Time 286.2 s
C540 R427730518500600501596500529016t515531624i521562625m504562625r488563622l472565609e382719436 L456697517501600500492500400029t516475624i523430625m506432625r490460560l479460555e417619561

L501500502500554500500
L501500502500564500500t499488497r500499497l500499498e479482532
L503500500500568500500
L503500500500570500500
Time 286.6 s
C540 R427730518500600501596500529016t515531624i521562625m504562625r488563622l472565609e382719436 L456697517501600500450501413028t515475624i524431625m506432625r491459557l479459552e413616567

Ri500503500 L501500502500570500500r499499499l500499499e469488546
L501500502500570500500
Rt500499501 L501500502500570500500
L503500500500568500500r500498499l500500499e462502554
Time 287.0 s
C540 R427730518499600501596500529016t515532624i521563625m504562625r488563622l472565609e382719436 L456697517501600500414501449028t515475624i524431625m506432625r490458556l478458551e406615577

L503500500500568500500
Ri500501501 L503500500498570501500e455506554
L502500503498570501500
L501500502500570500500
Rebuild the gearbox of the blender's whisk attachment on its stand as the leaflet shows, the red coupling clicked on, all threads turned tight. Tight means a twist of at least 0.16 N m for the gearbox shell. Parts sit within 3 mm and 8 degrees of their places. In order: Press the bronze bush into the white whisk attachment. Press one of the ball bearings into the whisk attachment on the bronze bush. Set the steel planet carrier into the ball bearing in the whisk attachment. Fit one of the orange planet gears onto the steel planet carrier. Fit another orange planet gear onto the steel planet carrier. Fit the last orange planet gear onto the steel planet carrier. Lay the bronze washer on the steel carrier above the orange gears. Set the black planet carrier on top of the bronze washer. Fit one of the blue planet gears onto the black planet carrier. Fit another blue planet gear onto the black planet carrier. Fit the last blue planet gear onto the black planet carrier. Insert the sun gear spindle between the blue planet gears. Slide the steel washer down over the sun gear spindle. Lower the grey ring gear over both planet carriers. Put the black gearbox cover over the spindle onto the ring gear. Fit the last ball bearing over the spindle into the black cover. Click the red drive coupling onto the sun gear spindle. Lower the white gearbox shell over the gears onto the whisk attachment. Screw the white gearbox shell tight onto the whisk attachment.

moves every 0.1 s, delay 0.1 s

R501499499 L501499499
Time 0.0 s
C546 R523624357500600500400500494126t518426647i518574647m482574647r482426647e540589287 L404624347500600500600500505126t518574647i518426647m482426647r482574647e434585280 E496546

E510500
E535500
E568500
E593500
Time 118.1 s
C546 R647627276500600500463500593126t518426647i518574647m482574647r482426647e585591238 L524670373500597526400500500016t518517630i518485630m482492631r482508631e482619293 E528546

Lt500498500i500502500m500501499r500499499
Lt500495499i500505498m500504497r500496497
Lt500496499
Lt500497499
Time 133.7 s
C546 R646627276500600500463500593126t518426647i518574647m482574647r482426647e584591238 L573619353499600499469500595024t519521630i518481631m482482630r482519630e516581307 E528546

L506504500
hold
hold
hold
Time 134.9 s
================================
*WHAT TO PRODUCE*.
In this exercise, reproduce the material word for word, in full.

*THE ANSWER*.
Time 286.2 s
C540 R427730518500600501596500529016t515531624i521562625m504562625r488563622l472565609e382719436 L456697517501600500492500400029t516475624i523430625m506432625r490460560l479460555e417619561

L501500502500554500500
L501500502500564500500t499488497r500499497l500499498e479482532
L503500500500568500500
L503500500500570500500
Time 286.6 s
C540 R427730518500600501596500529016t515531624i521562625m504562625r488563622l472565609e382719436 L456697517501600500450501413028t515475624i524431625m506432625r491459557l479459552e413616567

Ri500503500 L501500502500570500500r499499499l500499499e469488546
L501500502500570500500
Rt500499501 L501500502500570500500
L503500500500568500500r500498499l500500499e462502554
Time 287.0 s
C540 R427730518499600501596500529016t515532624i521563625m504562625r488563622l472565609e382719436 L456697517501600500414501449028t515475624i524431625m506432625r490458556l478458551e406615577

L503500500500568500500
Ri500501501 L503500500498570501500e455506554
L502500503498570501500
L501500502500570500500
Rebuild the gearbox of the blender's whisk attachment on its stand as the leaflet shows, the red coupling clicked on, all threads turned tight. Tight means a twist of at least 0.16 N m for the gearbox shell. Parts sit within 3 mm and 8 degrees of their places. In order: Press the bronze bush into the white whisk attachment. Press one of the ball bearings into the whisk attachment on the bronze bush. Set the steel planet carrier into the ball bearing in the whisk attachment. Fit one of the orange planet gears onto the steel planet carrier. Fit another orange planet gear onto the steel planet carrier. Fit the last orange planet gear onto the steel planet carrier. Lay the bronze washer on the steel carrier above the orange gears. Set the black planet carrier on top of the bronze washer. Fit one of the blue planet gears onto the black planet carrier. Fit another blue planet gear onto the black planet carrier. Fit the last blue planet gear onto the black planet carrier. Insert the sun gear spindle between the blue planet gears. Slide the steel washer down over the sun gear spindle. Lower the grey ring gear over both planet carriers. Put the black gearbox cover over the spindle onto the ring gear. Fit the last ball bearing over the spindle into the black cover. Click the red drive coupling onto the sun gear spindle. Lower the white gearbox shell over the gears onto the whisk attachment. Screw the white gearbox shell tight onto the whisk attachment.

moves every 0.1 s, delay 0.1 s

R501499499 L501499499
Time 0.0 s
C546 R523624357500600500400500494126t518426647i518574647m482574647r482426647e540589287 L404624347500600500600500505126t518574647i518426647m482426647r482574647e434585280 E496546

E510500
E535500
E568500
E593500
Time 118.1 s
C546 R647627276500600500463500593126t518426647i518574647m482574647r482426647e585591238 L524670373500597526400500500016t518517630i518485630m482492631r482508631e482619293 E528546

Lt500498500i500502500m500501499r500499499
Lt500495499i500505498m500504497r500496497
Lt500496499
Lt500497499
Time 133.7 s
C546 R646627276500600500463500593126t518426647i518574647m482574647r482426647e584591238 L573619353499600499469500595024t519521630i518481631m482482630r482519630e516581307 E528546

L506504500
hold
hold
hold
Time 134.9 s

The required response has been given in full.